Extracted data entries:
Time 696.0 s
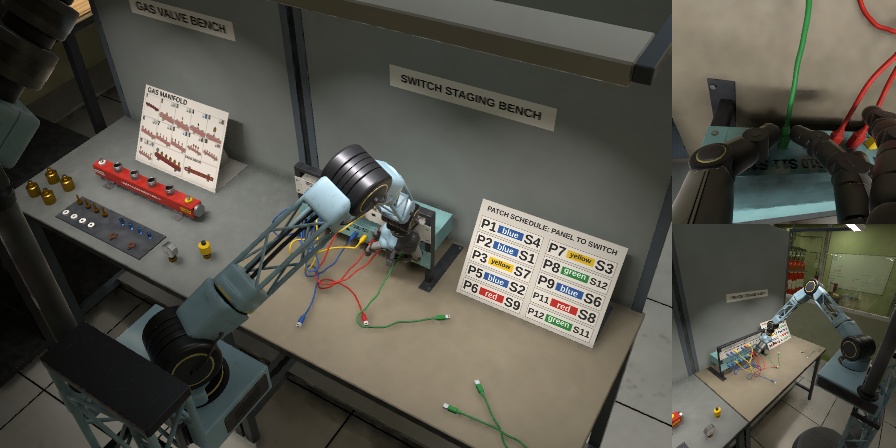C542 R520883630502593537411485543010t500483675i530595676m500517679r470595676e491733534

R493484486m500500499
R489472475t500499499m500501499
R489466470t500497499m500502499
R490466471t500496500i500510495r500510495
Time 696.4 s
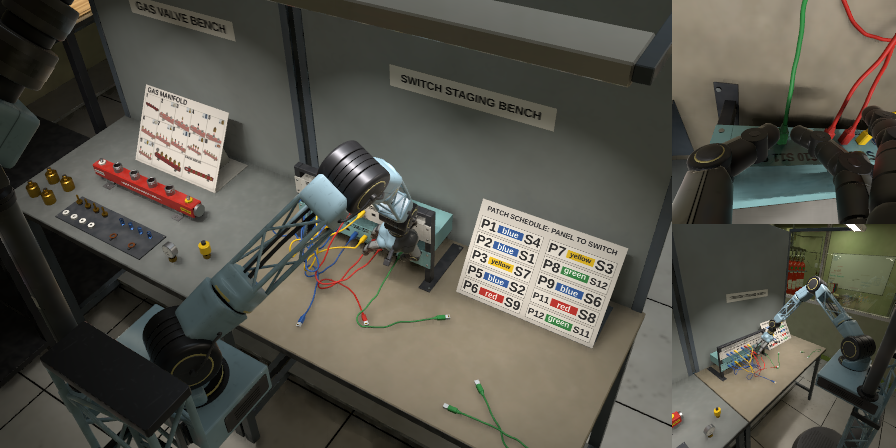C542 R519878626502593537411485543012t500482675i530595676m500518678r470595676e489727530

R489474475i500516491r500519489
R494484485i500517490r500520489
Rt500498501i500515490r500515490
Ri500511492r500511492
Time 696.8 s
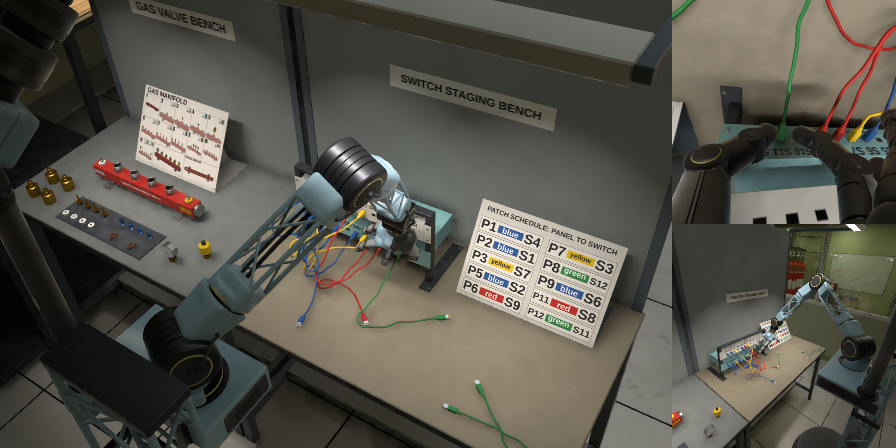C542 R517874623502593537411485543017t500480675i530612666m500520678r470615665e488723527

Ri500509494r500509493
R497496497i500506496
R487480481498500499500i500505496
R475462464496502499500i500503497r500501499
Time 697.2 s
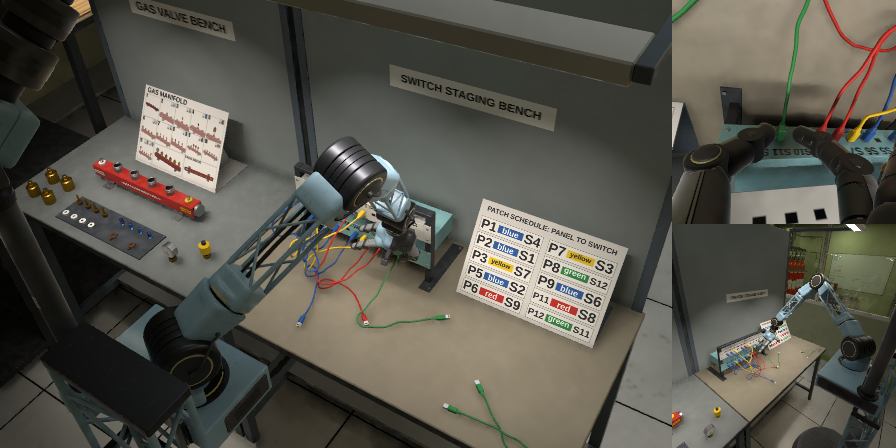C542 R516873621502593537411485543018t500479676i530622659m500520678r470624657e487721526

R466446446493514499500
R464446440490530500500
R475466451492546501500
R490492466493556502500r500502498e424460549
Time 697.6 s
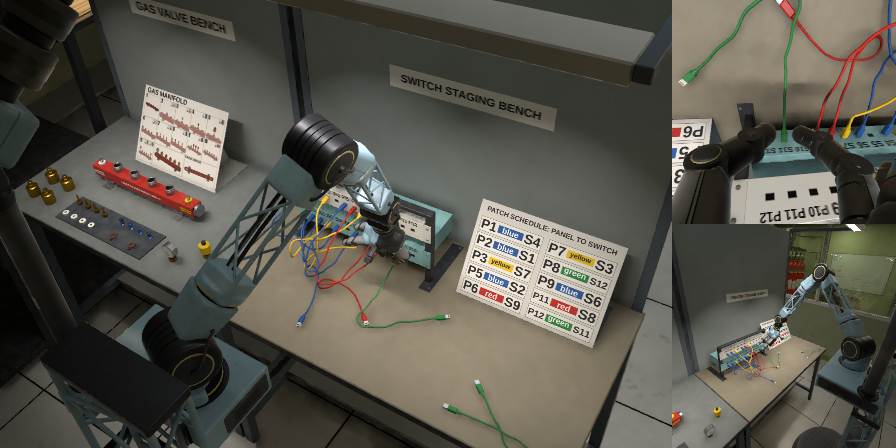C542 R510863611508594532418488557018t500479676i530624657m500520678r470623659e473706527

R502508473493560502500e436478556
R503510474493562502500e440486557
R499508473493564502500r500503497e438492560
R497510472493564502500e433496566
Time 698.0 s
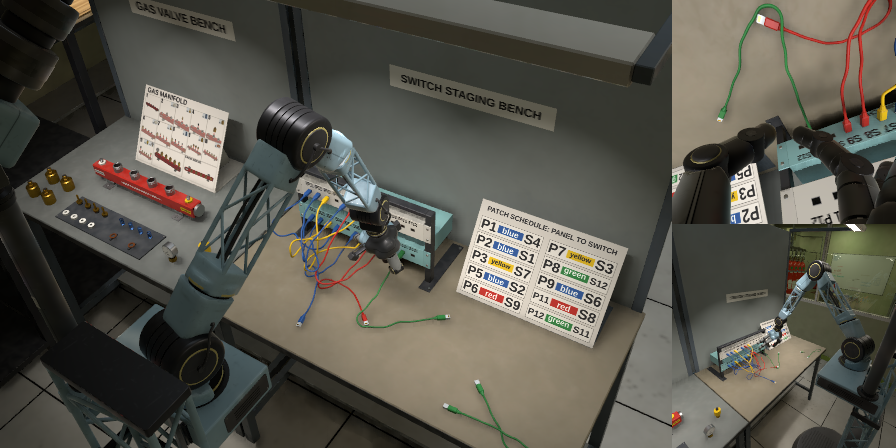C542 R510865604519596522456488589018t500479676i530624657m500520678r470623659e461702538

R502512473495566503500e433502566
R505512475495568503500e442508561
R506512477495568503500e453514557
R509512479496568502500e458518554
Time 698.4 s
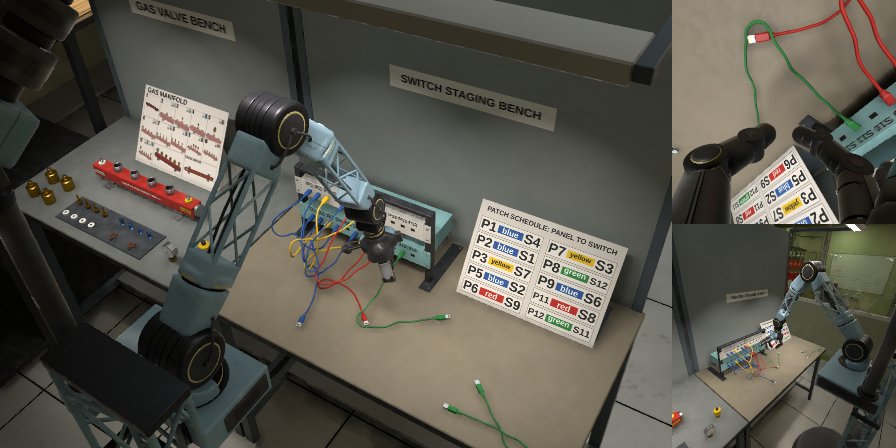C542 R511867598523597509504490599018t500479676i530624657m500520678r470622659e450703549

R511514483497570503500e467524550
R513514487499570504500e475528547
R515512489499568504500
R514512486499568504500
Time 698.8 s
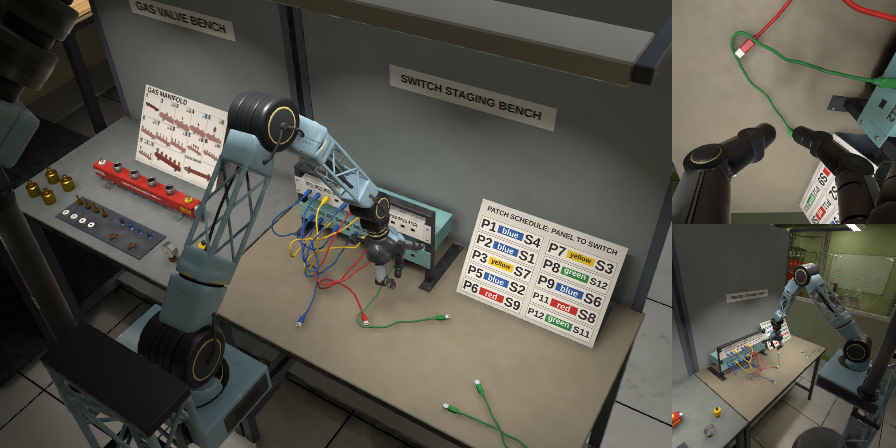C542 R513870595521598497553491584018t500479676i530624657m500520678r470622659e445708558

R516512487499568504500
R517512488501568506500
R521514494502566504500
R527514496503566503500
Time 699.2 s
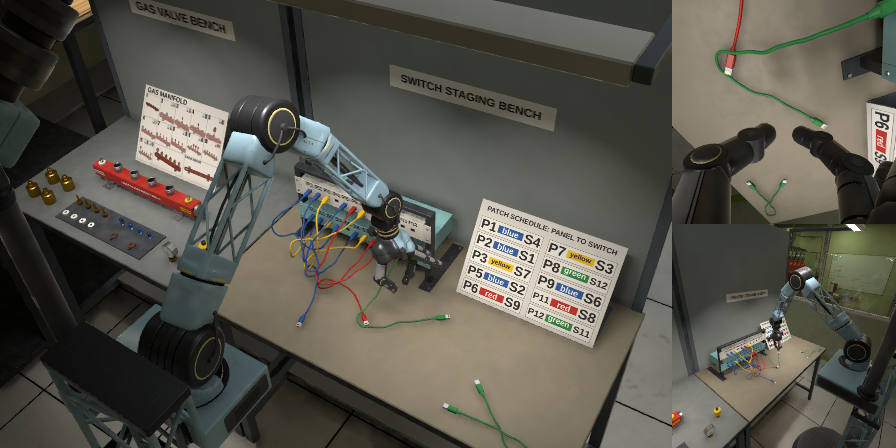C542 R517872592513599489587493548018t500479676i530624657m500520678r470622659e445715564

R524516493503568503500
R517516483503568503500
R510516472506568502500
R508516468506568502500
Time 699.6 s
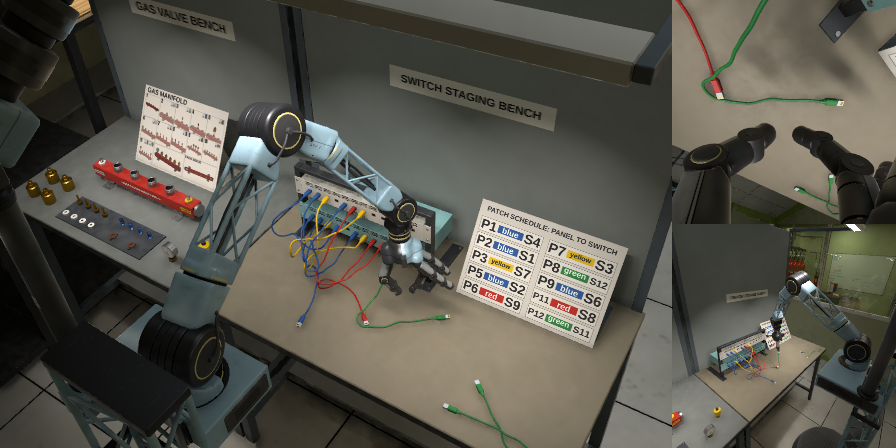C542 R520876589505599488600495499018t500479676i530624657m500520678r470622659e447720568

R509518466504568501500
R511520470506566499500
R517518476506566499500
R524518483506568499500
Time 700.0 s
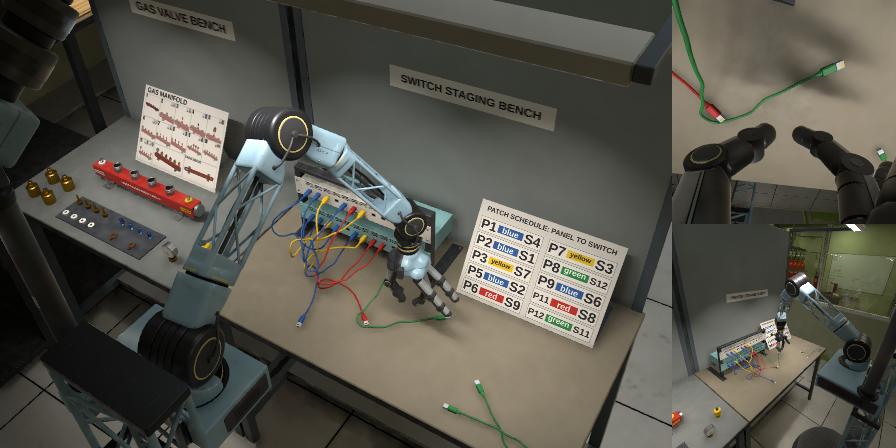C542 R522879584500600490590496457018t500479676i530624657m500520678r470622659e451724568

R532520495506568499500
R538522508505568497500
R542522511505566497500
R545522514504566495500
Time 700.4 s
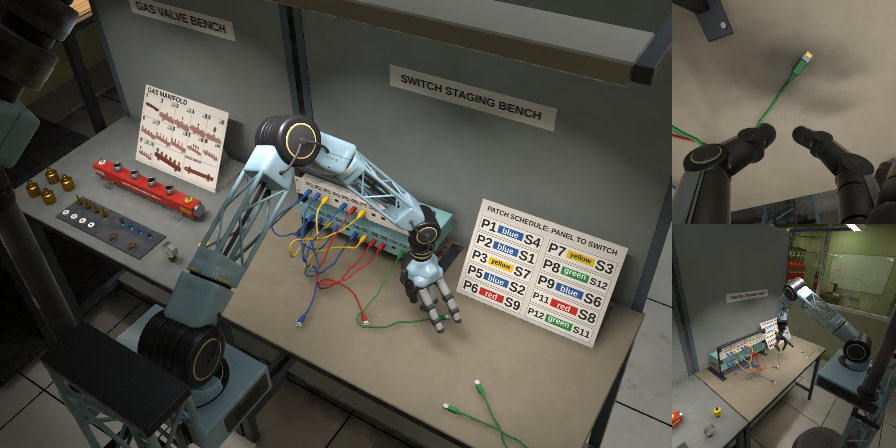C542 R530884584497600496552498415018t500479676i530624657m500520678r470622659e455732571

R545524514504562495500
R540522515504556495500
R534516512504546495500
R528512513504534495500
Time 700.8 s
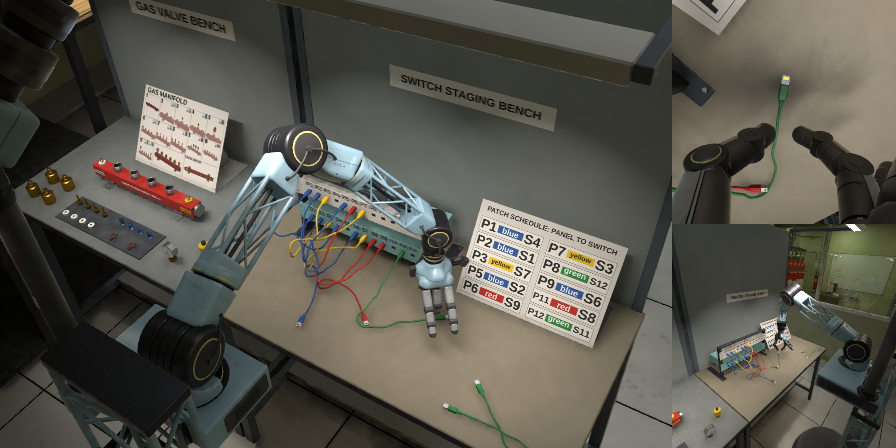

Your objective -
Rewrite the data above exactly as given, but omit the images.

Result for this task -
Time 696.0 s
C542 R520883630502593537411485543010t500483675i530595676m500517679r470595676e491733534

R493484486m500500499
R489472475t500499499m500501499
R489466470t500497499m500502499
R490466471t500496500i500510495r500510495
Time 696.4 s
C542 R519878626502593537411485543012t500482675i530595676m500518678r470595676e489727530

R489474475i500516491r500519489
R494484485i500517490r500520489
Rt500498501i500515490r500515490
Ri500511492r500511492
Time 696.8 s
C542 R517874623502593537411485543017t500480675i530612666m500520678r470615665e488723527

Ri500509494r500509493
R497496497i500506496
R487480481498500499500i500505496
R475462464496502499500i500503497r500501499
Time 697.2 s
C542 R516873621502593537411485543018t500479676i530622659m500520678r470624657e487721526

R466446446493514499500
R464446440490530500500
R475466451492546501500
R490492466493556502500r500502498e424460549
Time 697.6 s
C542 R510863611508594532418488557018t500479676i530624657m500520678r470623659e473706527

R502508473493560502500e436478556
R503510474493562502500e440486557
R499508473493564502500r500503497e438492560
R497510472493564502500e433496566
Time 698.0 s
C542 R510865604519596522456488589018t500479676i530624657m500520678r470623659e461702538

R502512473495566503500e433502566
R505512475495568503500e442508561
R506512477495568503500e453514557
R509512479496568502500e458518554
Time 698.4 s
C542 R511867598523597509504490599018t500479676i530624657m500520678r470622659e450703549

R511514483497570503500e467524550
R513514487499570504500e475528547
R515512489499568504500
R514512486499568504500
Time 698.8 s
C542 R513870595521598497553491584018t500479676i530624657m500520678r470622659e445708558

R516512487499568504500
R517512488501568506500
R521514494502566504500
R527514496503566503500
Time 699.2 s
C542 R517872592513599489587493548018t500479676i530624657m500520678r470622659e445715564

R524516493503568503500
R517516483503568503500
R510516472506568502500
R508516468506568502500
Time 699.6 s
C542 R520876589505599488600495499018t500479676i530624657m500520678r470622659e447720568

R509518466504568501500
R511520470506566499500
R517518476506566499500
R524518483506568499500
Time 700.0 s
C542 R522879584500600490590496457018t500479676i530624657m500520678r470622659e451724568

R532520495506568499500
R538522508505568497500
R542522511505566497500
R545522514504566495500
Time 700.4 s
C542 R530884584497600496552498415018t500479676i530624657m500520678r470622659e455732571

R545524514504562495500
R540522515504556495500
R534516512504546495500
R528512513504534495500
Time 700.8 s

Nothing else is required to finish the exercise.